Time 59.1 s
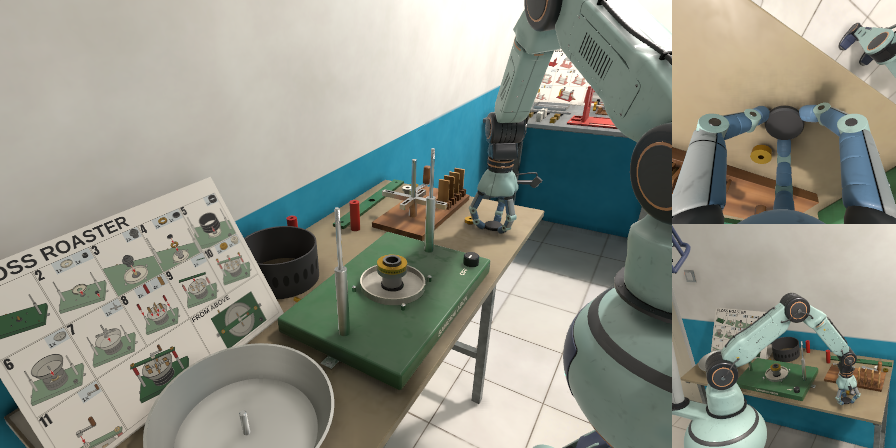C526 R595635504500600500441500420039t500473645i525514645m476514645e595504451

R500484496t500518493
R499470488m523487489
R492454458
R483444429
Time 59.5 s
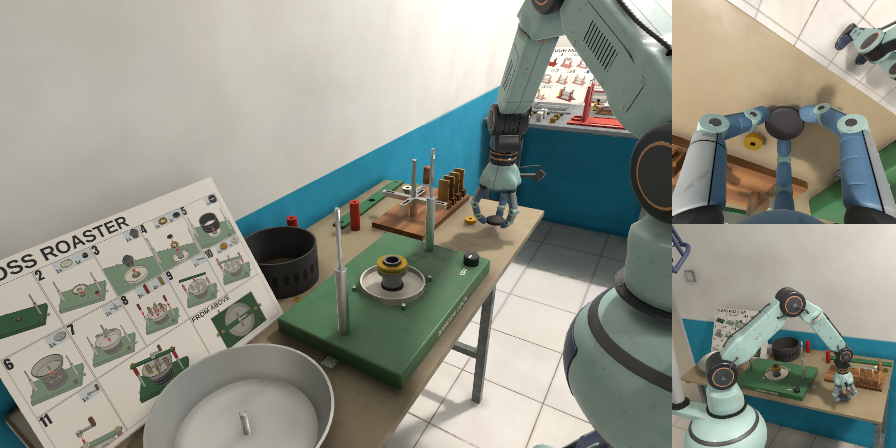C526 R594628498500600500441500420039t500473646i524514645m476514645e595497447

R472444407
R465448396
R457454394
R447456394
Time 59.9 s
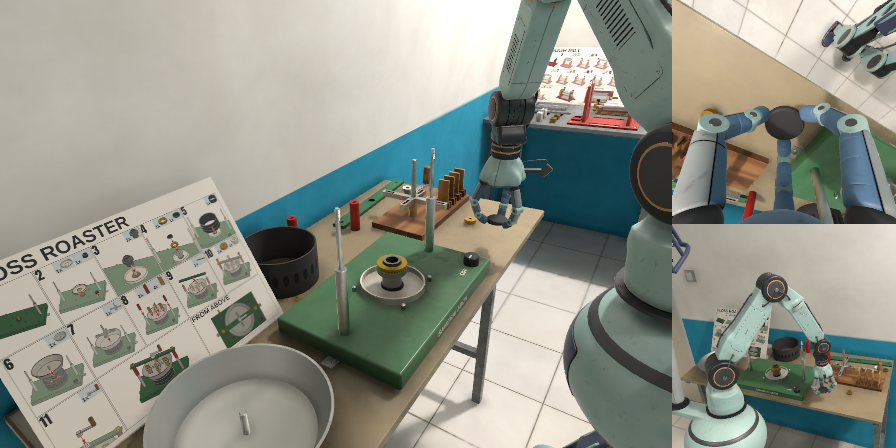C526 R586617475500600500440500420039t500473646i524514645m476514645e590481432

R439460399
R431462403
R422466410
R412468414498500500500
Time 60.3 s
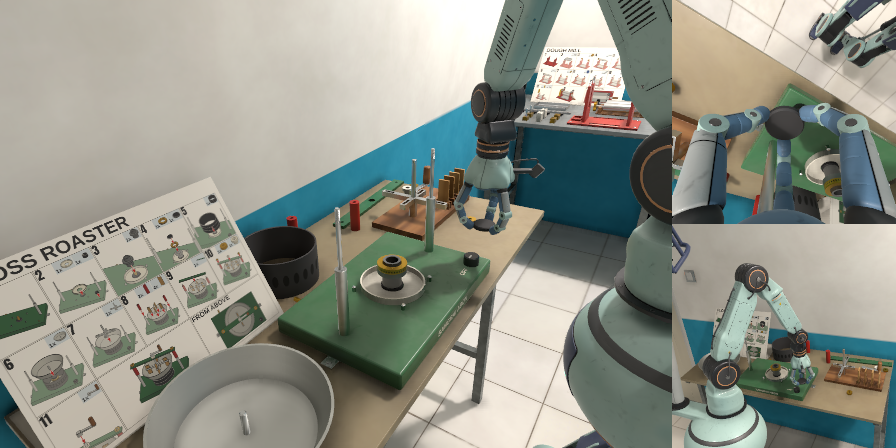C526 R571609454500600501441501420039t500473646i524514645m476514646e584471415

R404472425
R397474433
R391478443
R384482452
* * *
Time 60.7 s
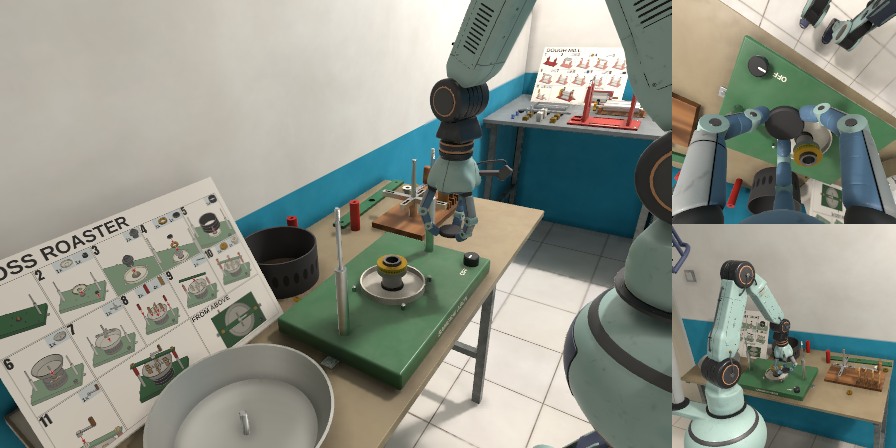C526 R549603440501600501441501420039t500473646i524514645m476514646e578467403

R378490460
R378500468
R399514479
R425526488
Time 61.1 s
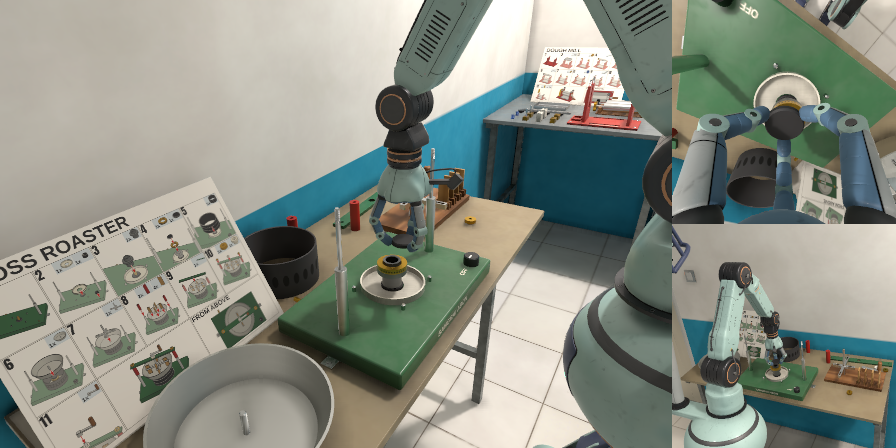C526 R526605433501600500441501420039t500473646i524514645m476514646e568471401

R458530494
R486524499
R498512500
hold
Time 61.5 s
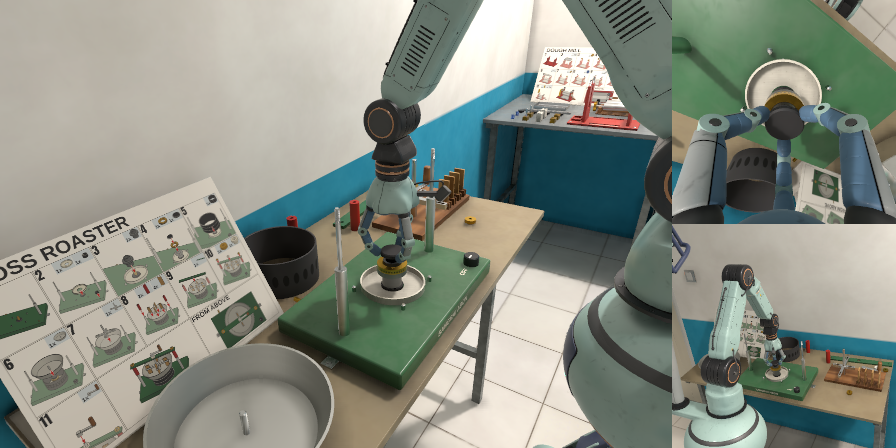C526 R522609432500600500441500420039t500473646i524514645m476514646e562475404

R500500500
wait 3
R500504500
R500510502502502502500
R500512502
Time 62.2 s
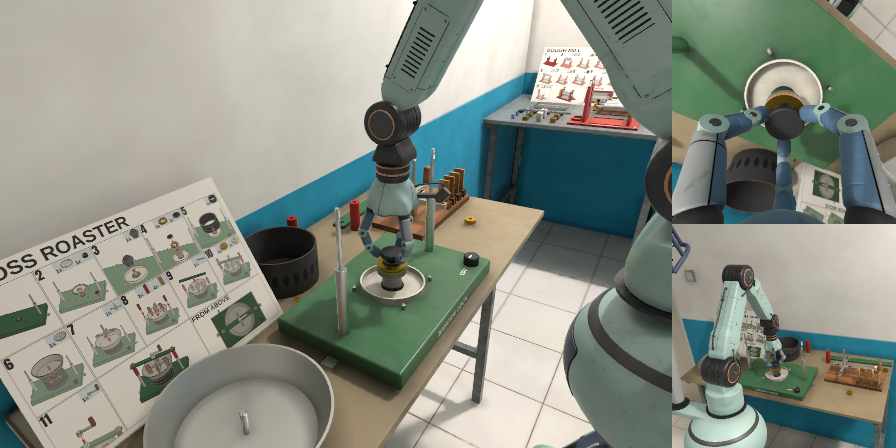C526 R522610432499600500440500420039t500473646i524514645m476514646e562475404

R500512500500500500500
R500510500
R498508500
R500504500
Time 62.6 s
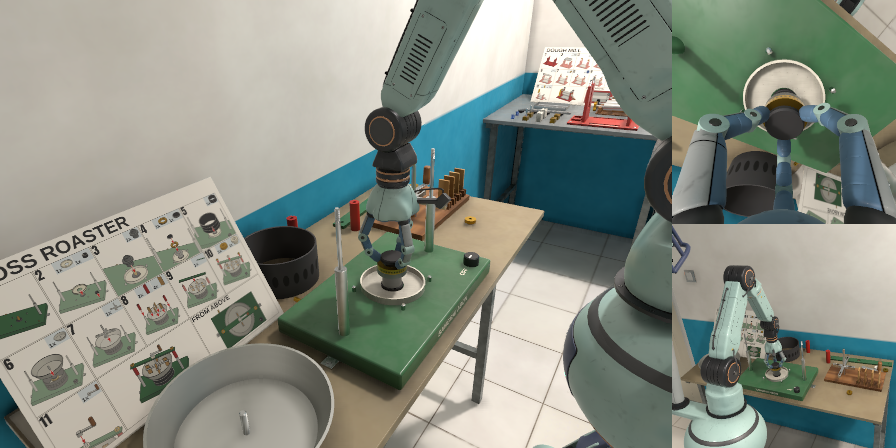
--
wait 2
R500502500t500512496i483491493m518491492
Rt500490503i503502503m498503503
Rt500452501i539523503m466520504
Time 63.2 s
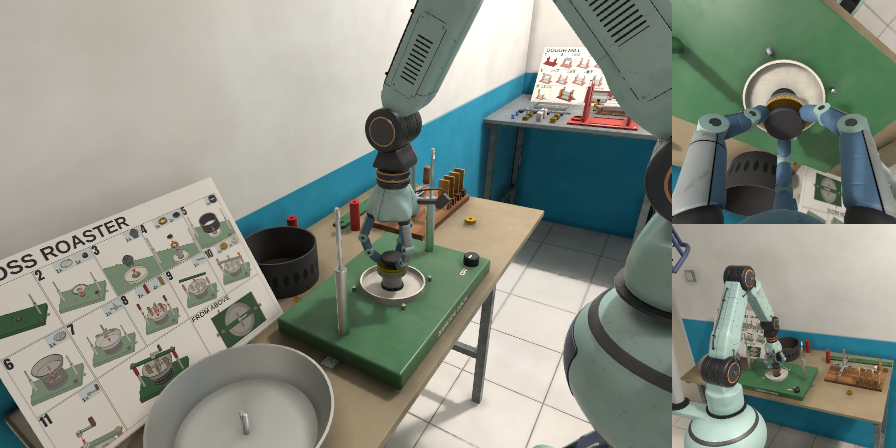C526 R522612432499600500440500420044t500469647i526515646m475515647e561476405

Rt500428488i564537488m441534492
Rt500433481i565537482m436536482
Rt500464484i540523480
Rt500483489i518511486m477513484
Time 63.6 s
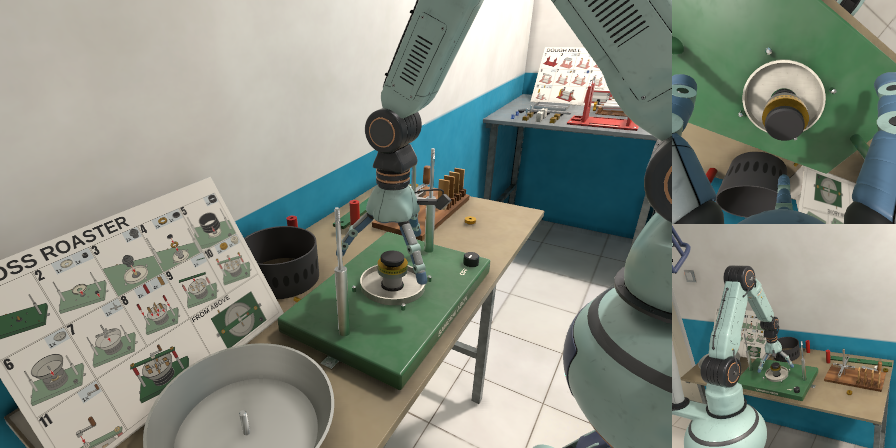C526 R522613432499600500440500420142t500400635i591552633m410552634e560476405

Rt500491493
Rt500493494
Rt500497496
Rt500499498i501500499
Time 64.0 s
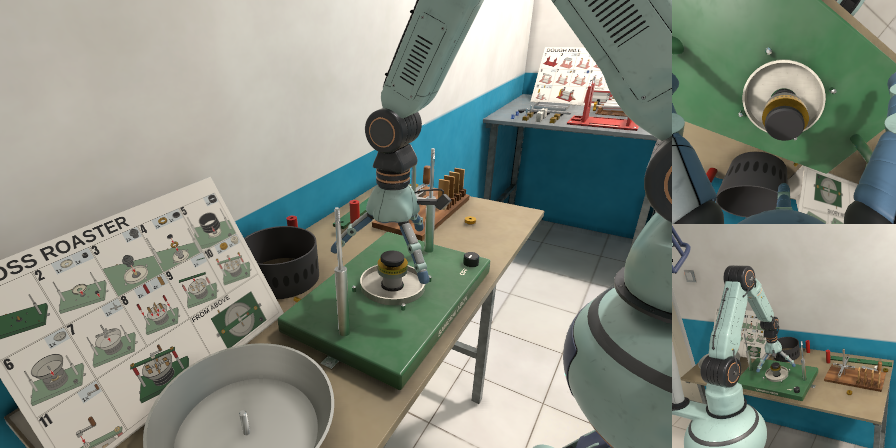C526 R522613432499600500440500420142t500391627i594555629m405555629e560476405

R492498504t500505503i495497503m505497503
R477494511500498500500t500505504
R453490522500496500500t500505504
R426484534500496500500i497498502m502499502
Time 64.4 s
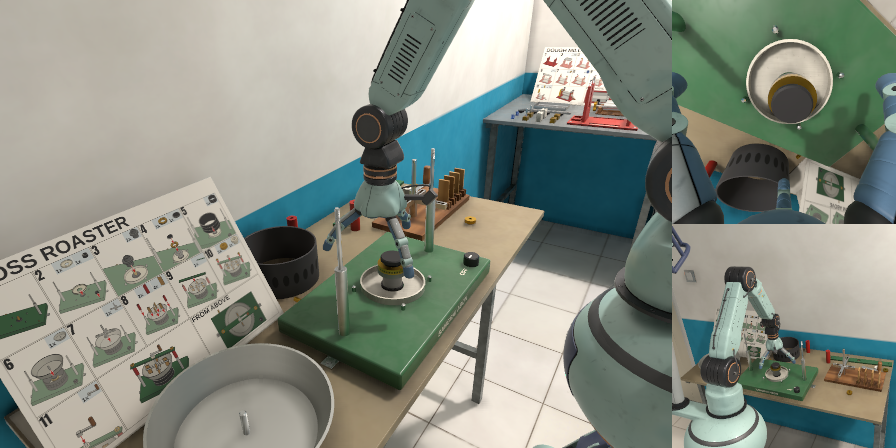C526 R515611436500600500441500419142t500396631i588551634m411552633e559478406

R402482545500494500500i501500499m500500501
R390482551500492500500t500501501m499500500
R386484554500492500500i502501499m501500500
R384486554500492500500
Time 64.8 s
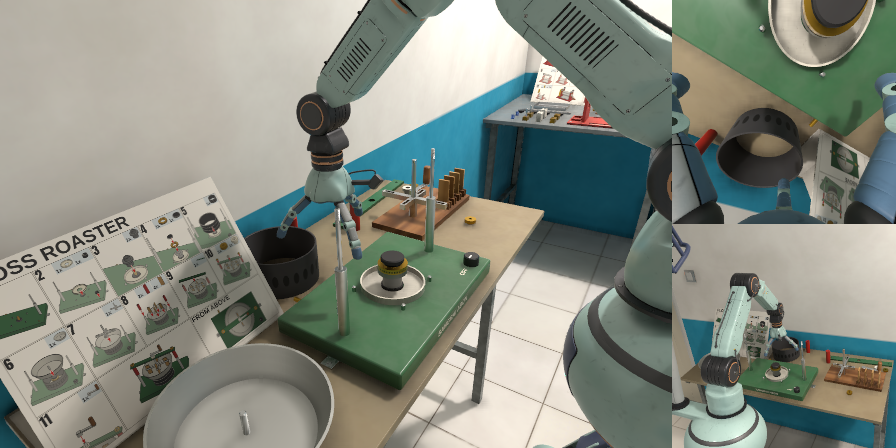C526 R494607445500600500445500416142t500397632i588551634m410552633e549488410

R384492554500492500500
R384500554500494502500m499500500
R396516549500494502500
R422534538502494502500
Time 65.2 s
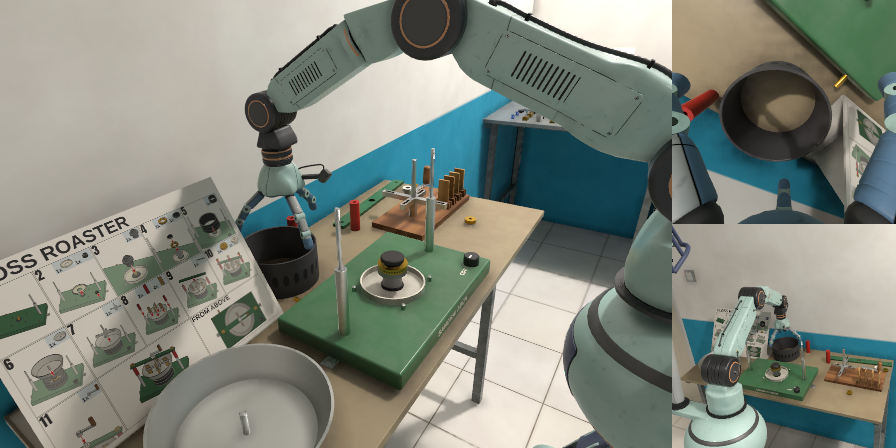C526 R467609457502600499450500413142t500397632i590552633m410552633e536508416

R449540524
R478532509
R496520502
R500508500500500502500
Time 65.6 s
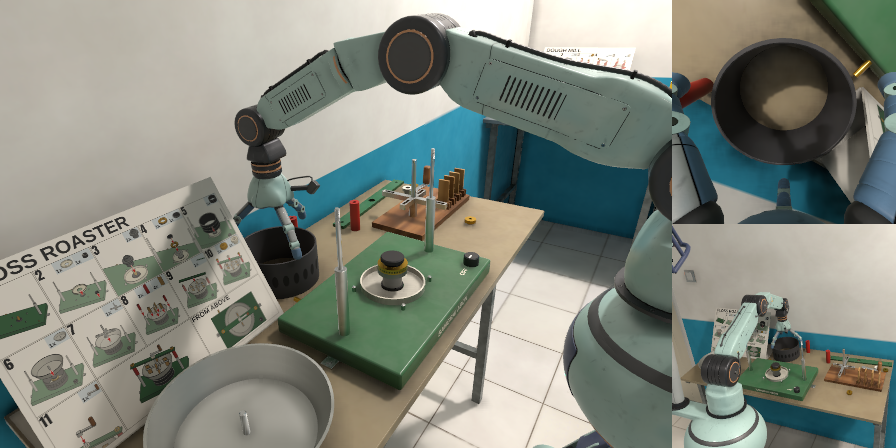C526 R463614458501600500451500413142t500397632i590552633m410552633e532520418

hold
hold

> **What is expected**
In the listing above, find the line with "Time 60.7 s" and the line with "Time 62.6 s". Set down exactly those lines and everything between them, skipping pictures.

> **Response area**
Time 60.7 s
C526 R549603440501600501441501420039t500473646i524514645m476514646e578467403

R378490460
R378500468
R399514479
R425526488
Time 61.1 s
C526 R526605433501600500441501420039t500473646i524514645m476514646e568471401

R458530494
R486524499
R498512500
hold
Time 61.5 s
C526 R522609432500600500441500420039t500473646i524514645m476514646e562475404

R500500500
wait 3
R500504500
R500510502502502502500
R500512502
Time 62.2 s
C526 R522610432499600500440500420039t500473646i524514645m476514646e562475404

R500512500500500500500
R500510500
R498508500
R500504500
Time 62.6 s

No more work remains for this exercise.